If your device is used as an LED, this determines the frequency of light that it produces. If your device is used as a solar panel, it determines the frequency of the sun’s rays that it can absorb. For this reason, tuneable bandgaps would allow LEDs across the visible spectrum, as well as solar panels that are more attuned to the Sun’s rays and hence more efficient.
2D materials, with their unique electronic behavior, have proved fertile ground for the hunt for materials that have these useful properties and – crucially – might be cheap and easy to manufacture. In 2014, black phosphorous (BP) was rediscovered for its properties as such a candidate material, with a tunable bandgap and good carrier mobility. Until now, however, there has been a great deal of difficulty in obtaining a monolayer of this substance – phosphorene – meaning that researchers were limited to studying multi-layer flakes of the material. Due to interactions between layers, these multilayer flakes have different properties, so aren’t ideal to confirm the theoretically predicted properties of phosphorene.
In a paper published in Nature, a team of researchers – collaborating across three countries, from UCLA, the University of Texas, and the California Institute of Technology in the US, Hunan University and Hefei National Laboratory in China, and King Saud University in Saudi Arabia – have managed to examine the properties of phosphorene.
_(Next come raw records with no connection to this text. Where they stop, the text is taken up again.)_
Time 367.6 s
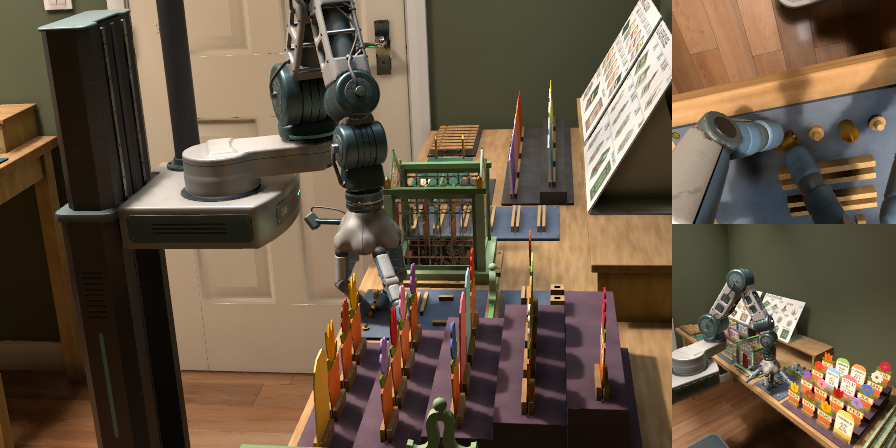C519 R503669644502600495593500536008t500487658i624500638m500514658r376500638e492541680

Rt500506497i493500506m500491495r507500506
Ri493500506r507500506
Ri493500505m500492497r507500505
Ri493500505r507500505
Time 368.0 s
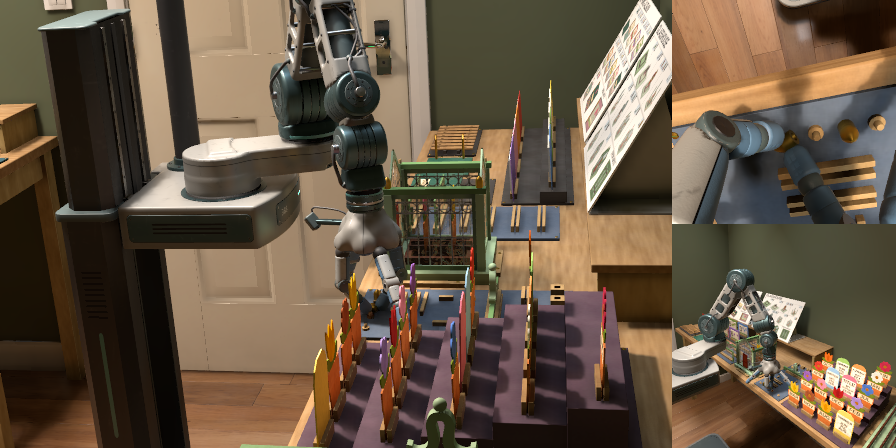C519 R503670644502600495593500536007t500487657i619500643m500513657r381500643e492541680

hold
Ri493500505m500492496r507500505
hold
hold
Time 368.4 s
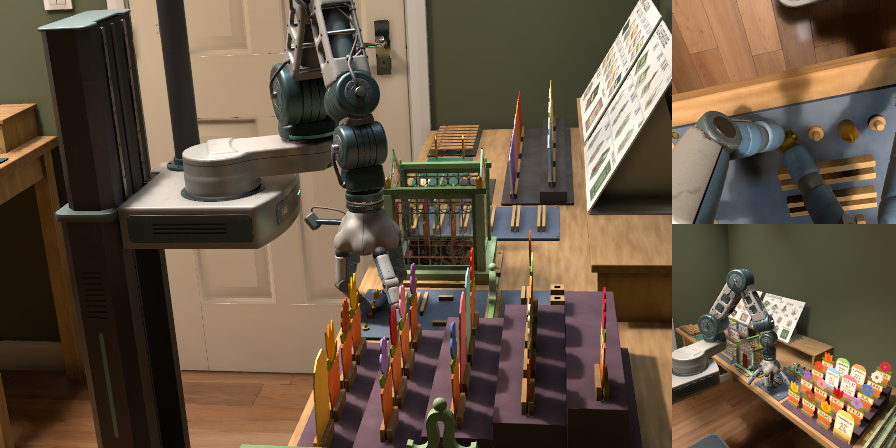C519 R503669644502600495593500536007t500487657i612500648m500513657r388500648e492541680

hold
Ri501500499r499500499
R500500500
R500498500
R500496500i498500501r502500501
They have done so with a novel technique that involves intercalcation – sliding layers of molecules between monolayers of the phosphorene crystals. These alternating layers form a new synthetic structure the researchers call 'monolayer atomic crystals molecular superlattice' or MACMS.
Motivated by exploring intrinsic monolayer phosphorene properties, we developed this universal electrochemical molecular intercalation solution to synthesize the unique monolayer atomic crystals molecular superlattice (MACMS).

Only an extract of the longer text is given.